Humble Crumble
Writing about our visits to the leprosy colonies and the leprosy street projects is tricky. How to not sound all humble bumble with the good works of going round visiting and trying to find out all the ways in which folk need help. I imagine it was a trial for Mother Teresa.... When we were reviewing and editing all the video footage that was to go into the final cut of a short film, there was classic minute of me sitting hunkered down on the ground talking with an elderly lady. Our hands are entwined. Her fingers are bent and her skin broken and bleeding but my diamond rings are flashing rainbow-like on my first world white hands. It was cringing to see - I clearly asked not to be in any footage but here I am gleaming with my jewels....

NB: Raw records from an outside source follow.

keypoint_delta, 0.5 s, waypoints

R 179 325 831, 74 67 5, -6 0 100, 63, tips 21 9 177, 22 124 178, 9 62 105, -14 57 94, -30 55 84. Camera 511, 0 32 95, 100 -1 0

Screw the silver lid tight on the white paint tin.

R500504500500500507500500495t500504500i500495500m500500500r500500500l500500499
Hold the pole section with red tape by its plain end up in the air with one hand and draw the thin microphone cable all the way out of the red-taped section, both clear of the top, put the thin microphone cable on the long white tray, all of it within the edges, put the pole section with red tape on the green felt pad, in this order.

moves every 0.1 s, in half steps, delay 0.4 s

Trying to avoid endless video camera closeups aside, these visits made a massive impression on us and are the highlights of our trips each year. Such is the stigma and ignorance and fear still surrounding leprosy in India that anyone with the disease has to live apart from the general population. Small clusters of homes, designated as colonies where lepers may live, are dotted around the outskirts of the city. Some miles away, some hidden behind prehistoric boulders in the scrubby foothills and some now finding themselves closer to the city than solid citizens want as Hyderabad grows and sprawls.
The first surprise was how clean everything was. Streets in both the city and the smaller suburban towns are choked with garbage, are decrepit and smell rank. Here in the public colony in Nalgonda the pavements were clear, the houses and small gardens immaculate and the pervading smell was of fresh laundry drying under shady trees outside the rows of homes. Clean and bright with flowers and small children playing on the dusty sidewalks.
Inside the homes was a different story. The houses were built by the government more than 40 years ago and are now crumbling and rotting. The colony residents do their best to make do and mend but the concrete is falling in chunks from the ceiling and the water which floods each year from the nearby stream, destroys a little bit more of the fabric each monsoon season. The dampness and mould add another unhappy layer to an already burdened life. The river which is the boundary of the colony is not under their control and is a grim sludge that makes you feel unwell looking at it. Children playing fall in it, horrible illnesses ensue.
WCF is expanding the scope of its help from medicines and food to the targeted re-roofing of homes and the provision of cement and building materials. We saw this trip how the materials WCF funds had purchased have been used - sturdy new roofs, protection for the most vulnerable. We were moved to tears by the thankfulness of one family who at last have a dry home. Aaron, The Hyderabad ecclesial secretary, is co-ordinating all the work and knows who and what to prioritise. His love and care for the folk is clear.
Another important connection to make for WCF donors is that the colony at Nalgonda is the big link to the church in Hyderabad. The children of these lepers are the children at the Shunem Home. We hadn't fully realised that. It reinforced the worth of Shunem in opening up a new world of possibilities to 120 children now, and countless before them, whose parents are shut in by the bands of fear and loathing by the people around them. Opportunities for the children to flourish that were never dreamed of by their parents. “They will thrive like well-watered grass, like willows by streams of running water” Isaiah 44:4.